A investigação do Ministério Público Federal afirma que o desastre de Fundão vai além das equivocadas intervenções de engenharia na estrutura: foi também uma escolha econômica da empresa.
De 2011 a 2015, a queda de 77% do preço do minério de ferro no mercado internacional não levou à redução de lucros da Samarco, pelo contrário, afirma Oliveira. “Ela produziu intensamente neste período, gerando muito rejeito e, com isso, submeteu a barragem a um alteamento muito intenso, e o maciço ficou com uma pressão muito grande”, detalhou durante coletiva.
Outro fator teria sido a redução de custos constatada pela perícia. “Se em 2015 a Samarco fosse manter os valores de investimentos de 2012 em geotecnia, deveria investir aproximadamente R$ 30 milhões. Mas o orçamento no ano do rompimento era de R$ 18 milhões. Para o ano seguinte, a previsão era de R$ 15 milhões”, disse Oliveira, apontando a redução observada no orçamento na área geotécnica, ligada a obras e monitoramento de barragens.
“A tragédia continua”
No meio das ruínas do antigo Bento Rodrigues, que tem a entrada controlada por uma contratada da Renova, a reportagem se depara com as irmãs Maria das Graças Quintão Santos e Simaria Caetano Quintão preparando o almoço e aguardando a chegada de mais membros da família.
Elas passam os finais de semanas ali, ficam numa casa de uma outra irmã que resistiu à lama, mas foi saqueada após o desastre. Improvisaram um novo telhado e janelas, usam bateria de carro quando precisam de eletricidade e ergueram um fogão a lenha.
“A gente volta pra repor energia e também pra brigar com eles. É estressante ficar lá [no centro de Mariana], ir às reuniões [de negociação com a Renova]”, justifica Santos enquanto prepara o almoço. “E vamos levando a vida assim. Se não fosse isso, muitos de nós já teríamos pirado. Tem muita gente que já morreu de depressão, que não vai dar conta nem de esperar – se é que vai ter um novo povoado, que a gente nem acredita nisso”, adiciona.
O Ministério Público pediu na Justiça que a Fundação Renova se comprometesse com um prazo para encerrar as obras, e ficou estabelecido, depois de a entidade recorrer, que seria fevereiro de 2021. Numa coletiva de imprensa, a Renova disse que a pandemia atrasou o cronograma.

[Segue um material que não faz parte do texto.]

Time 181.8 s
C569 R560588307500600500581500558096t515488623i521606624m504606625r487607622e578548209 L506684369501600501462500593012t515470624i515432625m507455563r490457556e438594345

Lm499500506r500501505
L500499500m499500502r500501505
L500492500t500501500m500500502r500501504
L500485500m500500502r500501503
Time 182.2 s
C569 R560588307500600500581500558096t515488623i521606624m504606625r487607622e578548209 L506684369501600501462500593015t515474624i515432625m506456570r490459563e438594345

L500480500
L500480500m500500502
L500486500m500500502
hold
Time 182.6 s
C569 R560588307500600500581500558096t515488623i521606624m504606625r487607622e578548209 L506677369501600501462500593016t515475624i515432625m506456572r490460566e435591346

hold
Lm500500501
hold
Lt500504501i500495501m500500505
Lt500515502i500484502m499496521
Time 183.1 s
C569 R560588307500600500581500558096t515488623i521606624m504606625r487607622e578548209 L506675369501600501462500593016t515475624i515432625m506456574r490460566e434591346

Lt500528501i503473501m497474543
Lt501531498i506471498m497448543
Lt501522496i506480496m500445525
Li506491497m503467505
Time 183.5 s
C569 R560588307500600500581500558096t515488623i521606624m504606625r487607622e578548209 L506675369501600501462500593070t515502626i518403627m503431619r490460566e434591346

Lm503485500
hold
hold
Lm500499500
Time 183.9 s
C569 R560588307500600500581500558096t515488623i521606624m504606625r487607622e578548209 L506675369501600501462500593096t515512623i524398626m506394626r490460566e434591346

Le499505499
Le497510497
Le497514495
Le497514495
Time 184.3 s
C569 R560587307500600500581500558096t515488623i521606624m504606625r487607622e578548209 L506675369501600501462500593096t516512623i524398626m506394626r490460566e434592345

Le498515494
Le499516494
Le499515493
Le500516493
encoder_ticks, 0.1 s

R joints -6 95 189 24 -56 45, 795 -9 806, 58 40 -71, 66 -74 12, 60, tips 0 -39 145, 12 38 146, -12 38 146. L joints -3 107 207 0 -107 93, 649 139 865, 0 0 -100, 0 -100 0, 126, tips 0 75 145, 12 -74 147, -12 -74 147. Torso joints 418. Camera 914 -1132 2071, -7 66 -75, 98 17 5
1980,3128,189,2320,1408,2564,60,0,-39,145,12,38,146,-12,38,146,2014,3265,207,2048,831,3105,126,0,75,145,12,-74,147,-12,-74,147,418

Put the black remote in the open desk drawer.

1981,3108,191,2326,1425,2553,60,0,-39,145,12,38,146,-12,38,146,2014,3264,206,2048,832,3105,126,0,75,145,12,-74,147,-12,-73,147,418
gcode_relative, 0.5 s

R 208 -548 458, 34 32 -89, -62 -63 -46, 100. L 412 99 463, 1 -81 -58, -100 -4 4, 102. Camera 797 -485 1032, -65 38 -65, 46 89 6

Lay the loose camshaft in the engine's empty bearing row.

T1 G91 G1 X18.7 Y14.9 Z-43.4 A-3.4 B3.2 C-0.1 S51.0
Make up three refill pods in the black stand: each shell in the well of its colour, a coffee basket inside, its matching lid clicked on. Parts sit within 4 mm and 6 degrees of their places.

“Eles nunca se comprometeram com o prazo, continuam recorrendo, e o prazo que eles mesmos declararam, que era março de 2019, não cumpriram. Espontaneamente eles não fizeram nada”, analisa Guilherme Meneghin, promotor em Mariana.
Cinco anos depois da tragédia, Meneghin associa a Renova à “má fé, desonestidade, mentira”. “Uma das piores coisas que já aconteceram na história judicial brasileira e na reparação de direitos foi essa coisa chamada Fundação Renova”, opina o promotor.
Para seu Zezinho, a paciência também acabou. Ele vai ao local das obras do novo Bento todos os dias, mas não consegue retornar ao antigo distrito. As lembranças da correria para salvar a vida dos moradores naquele 5 de novembro de 2015 ainda são muito vivas.
“O que tem sido é uma tragédia que continua. Ela não morreu. Ela só vai morrer mesmo assim depois de uma adaptação nossa”, diz sobre a esperada mudança para o novo Bento.